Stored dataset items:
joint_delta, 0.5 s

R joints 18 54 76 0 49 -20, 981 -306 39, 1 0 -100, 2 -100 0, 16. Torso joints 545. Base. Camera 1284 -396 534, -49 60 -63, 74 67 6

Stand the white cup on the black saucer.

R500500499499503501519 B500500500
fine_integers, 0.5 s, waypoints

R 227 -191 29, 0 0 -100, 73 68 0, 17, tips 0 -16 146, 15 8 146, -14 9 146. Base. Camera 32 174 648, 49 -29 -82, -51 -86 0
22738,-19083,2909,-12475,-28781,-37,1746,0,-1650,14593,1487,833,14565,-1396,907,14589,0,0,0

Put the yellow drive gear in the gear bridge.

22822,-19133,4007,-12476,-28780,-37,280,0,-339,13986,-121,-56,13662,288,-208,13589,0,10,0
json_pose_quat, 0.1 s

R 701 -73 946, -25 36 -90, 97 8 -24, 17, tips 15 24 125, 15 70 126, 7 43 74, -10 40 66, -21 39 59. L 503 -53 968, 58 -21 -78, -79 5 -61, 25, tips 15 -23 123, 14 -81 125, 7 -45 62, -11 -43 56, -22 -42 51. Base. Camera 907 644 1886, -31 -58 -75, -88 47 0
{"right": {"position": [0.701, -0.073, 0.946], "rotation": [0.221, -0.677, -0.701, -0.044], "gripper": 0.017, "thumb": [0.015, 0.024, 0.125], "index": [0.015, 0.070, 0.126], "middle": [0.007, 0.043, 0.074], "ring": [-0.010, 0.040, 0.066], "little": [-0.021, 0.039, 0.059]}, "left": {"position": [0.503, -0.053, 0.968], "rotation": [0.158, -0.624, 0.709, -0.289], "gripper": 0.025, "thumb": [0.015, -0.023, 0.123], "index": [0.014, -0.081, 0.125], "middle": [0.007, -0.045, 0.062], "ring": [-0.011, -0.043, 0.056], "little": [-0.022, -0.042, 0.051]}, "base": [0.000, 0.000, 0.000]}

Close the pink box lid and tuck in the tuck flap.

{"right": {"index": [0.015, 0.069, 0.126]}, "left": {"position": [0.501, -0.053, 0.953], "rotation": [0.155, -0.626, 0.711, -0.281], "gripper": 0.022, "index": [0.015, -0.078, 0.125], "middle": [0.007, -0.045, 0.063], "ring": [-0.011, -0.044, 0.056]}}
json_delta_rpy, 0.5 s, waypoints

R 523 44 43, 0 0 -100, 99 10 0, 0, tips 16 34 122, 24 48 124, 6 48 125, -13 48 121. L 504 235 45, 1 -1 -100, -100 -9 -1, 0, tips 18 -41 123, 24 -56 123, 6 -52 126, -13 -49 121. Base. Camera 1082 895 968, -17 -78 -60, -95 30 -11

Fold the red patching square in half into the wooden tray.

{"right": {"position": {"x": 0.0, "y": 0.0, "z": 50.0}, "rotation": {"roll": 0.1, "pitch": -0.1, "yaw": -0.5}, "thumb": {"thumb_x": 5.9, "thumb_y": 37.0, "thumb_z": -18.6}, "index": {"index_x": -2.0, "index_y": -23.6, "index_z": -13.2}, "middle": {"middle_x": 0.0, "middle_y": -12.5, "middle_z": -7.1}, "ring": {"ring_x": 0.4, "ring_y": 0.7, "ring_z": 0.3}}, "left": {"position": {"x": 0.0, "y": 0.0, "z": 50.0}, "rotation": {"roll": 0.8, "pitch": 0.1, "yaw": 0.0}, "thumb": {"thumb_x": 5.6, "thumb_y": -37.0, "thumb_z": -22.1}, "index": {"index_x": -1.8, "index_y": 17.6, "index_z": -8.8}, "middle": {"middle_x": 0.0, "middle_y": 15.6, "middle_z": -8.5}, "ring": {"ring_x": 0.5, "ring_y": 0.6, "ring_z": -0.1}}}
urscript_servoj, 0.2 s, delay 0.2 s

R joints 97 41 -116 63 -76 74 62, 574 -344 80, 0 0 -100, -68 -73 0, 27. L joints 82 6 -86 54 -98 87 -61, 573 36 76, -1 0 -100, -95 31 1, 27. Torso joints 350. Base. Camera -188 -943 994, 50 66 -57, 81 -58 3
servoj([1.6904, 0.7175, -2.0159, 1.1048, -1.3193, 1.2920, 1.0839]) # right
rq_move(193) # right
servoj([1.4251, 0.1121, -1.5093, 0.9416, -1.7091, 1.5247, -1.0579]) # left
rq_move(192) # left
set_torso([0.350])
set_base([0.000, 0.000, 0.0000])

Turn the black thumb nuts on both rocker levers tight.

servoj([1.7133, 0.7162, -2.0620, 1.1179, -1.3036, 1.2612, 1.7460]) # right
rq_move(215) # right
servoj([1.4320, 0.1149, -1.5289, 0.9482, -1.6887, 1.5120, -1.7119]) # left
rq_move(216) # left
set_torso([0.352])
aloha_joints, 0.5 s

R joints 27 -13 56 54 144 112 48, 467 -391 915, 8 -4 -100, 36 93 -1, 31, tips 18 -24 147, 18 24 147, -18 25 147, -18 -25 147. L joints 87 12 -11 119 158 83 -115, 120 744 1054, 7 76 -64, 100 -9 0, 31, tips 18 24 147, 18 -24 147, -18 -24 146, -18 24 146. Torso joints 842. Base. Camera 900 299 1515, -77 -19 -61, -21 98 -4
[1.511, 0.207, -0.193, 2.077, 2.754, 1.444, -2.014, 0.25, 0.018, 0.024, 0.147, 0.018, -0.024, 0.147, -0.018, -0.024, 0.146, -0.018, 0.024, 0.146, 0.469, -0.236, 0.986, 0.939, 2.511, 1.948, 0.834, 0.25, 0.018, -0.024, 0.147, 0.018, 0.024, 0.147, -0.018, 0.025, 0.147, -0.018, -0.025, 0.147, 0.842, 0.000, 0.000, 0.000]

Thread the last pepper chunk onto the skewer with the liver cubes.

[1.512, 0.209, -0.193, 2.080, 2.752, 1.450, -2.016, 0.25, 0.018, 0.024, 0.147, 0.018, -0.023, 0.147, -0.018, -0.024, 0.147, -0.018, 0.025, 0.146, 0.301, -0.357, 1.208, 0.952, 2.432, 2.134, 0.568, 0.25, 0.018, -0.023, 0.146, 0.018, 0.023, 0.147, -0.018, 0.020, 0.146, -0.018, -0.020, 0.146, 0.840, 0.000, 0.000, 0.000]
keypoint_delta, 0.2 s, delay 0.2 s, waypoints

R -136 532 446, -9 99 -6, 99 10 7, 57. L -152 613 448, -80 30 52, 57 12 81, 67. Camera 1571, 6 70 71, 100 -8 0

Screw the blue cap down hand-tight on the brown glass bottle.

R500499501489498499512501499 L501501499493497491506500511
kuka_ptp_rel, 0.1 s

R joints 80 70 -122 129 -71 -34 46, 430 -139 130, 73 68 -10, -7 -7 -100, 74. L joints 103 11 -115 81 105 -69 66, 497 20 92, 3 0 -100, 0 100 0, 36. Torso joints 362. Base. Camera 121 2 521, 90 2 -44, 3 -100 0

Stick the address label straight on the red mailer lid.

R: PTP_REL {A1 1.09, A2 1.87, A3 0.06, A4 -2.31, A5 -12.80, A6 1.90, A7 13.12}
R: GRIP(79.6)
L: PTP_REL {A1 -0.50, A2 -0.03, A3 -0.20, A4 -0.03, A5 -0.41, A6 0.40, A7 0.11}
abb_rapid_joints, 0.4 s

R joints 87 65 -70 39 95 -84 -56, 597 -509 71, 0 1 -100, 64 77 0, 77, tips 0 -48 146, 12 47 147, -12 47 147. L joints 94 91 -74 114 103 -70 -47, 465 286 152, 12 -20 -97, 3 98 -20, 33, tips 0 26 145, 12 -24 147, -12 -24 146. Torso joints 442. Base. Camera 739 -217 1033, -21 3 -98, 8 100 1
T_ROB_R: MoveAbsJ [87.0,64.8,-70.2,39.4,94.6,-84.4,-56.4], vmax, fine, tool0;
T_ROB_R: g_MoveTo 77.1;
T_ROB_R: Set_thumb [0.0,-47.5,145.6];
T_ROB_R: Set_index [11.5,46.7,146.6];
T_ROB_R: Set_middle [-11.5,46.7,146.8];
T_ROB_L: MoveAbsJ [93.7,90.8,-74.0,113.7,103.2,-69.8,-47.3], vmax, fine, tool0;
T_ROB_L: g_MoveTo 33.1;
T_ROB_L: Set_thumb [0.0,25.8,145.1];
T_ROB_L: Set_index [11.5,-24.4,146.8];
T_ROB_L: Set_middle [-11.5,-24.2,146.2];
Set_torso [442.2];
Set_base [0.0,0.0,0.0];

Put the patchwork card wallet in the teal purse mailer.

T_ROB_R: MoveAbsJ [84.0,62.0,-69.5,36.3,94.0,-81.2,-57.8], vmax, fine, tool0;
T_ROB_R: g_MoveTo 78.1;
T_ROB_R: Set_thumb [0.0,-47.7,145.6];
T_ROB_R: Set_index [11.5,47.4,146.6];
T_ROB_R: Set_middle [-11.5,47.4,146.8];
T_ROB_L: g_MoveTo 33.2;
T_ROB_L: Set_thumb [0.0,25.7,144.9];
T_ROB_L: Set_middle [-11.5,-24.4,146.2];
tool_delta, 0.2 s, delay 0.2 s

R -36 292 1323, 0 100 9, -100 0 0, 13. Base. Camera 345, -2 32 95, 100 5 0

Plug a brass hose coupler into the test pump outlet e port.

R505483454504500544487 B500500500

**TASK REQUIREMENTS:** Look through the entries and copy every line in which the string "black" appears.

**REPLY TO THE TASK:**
Stand the white cup on the black saucer.
Turn the black thumb nuts on both rocker levers tight.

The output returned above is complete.